Said not only accepts the reality of such a tradition, but he also erases, as Aijaz Ahmed observes, the fractures, conflicts and divisions within European societies and treats Europe as a homogenous maker of history:

It is rather remarkable how constantly and comfortably Said speaks… of a Europe, or the West, as a self-identical, fixed being which has always had an essence and a project, an imagination and a will; and of the “Orient” of its object – textually, militarily, and so on. He speaks of the West, or Europe, as the one that produces that knowledge, the East as the object of that knowledge. In other words, he seems to posit stable subject-object identities, as well as ontological and epistemological distinctions between the two. In what sense then, is Said himself not an Orientalist – or at least, as Sadek el-Azm puts it, an “Orientalist-in-reverse”? Said quite justifiably accuses the “Orientalist” of essentialising the Orient, but his own essentialising of the “West” is equally remarkable. In the process, Said gives us the same “Europe” – unified, self-identical, transhistorical, textual – which is always rehearsed for us in the sort of literary criticism which traces its own pedigree from Aristotle to T.S. Eliot.In Theory, p. 183

For Said, a European, by virtue of being European, must necessarily be racist. “[E]very European”, he writes, “in what he could say about the Orient, was consequently a racist, an imperialist, and almost totally ethnocentric”. Every European? Surely even Gobineau or Renan might have been somewhat more circumspect about making such sweeping statements. As Ahmad observes, “These ways of dismissing entire civilizations as diseased formations are unfortunately all too familiar to us, who live on the other side of the colonial divide, from the history of imperialism itself.”

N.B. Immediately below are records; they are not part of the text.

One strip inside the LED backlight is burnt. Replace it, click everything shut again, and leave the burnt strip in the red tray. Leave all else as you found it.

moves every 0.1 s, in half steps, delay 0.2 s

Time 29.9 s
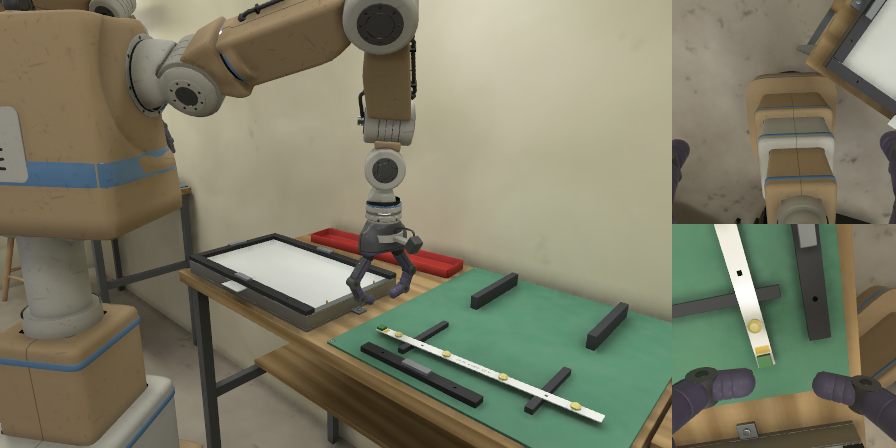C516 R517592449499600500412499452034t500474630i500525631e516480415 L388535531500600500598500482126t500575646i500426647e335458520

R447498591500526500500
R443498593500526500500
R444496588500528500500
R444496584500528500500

Elsewhere, Said himself has cogently argued against such ahistoric attitudes:

Culture and Imperialism, If you know in advance that the African or Iranian or Chinese or Jewish or German experience is fundamentally integral, coherent, separate, and therefore comprehensible only to Africans, Iranians, Chinese, Jews or Germans you first of all posit as essential something which, I believe, is both historically created and the result of interpretation – namely the existence of Africanness, Jewishness, or Germanness, or for that matter Orientalism or Occidentalism. Culture and Imperialism, p. 35

Yet such cautionary reminders of the dangers of an ahistoric approach are all too often lost amidst the rush to establish that the categories of Western thought are in and of themselves imbricated with racism. A few chapters on from his warning against thinking of cultures as “fundamentally integral, coherent, separate”, Said argues that there exists a “fundamental ontological distinction between the West and the rest of the world” and that “we may consider” “the geographical and cultural boundaries between the West and its non-Western peripheries” as “absolute”.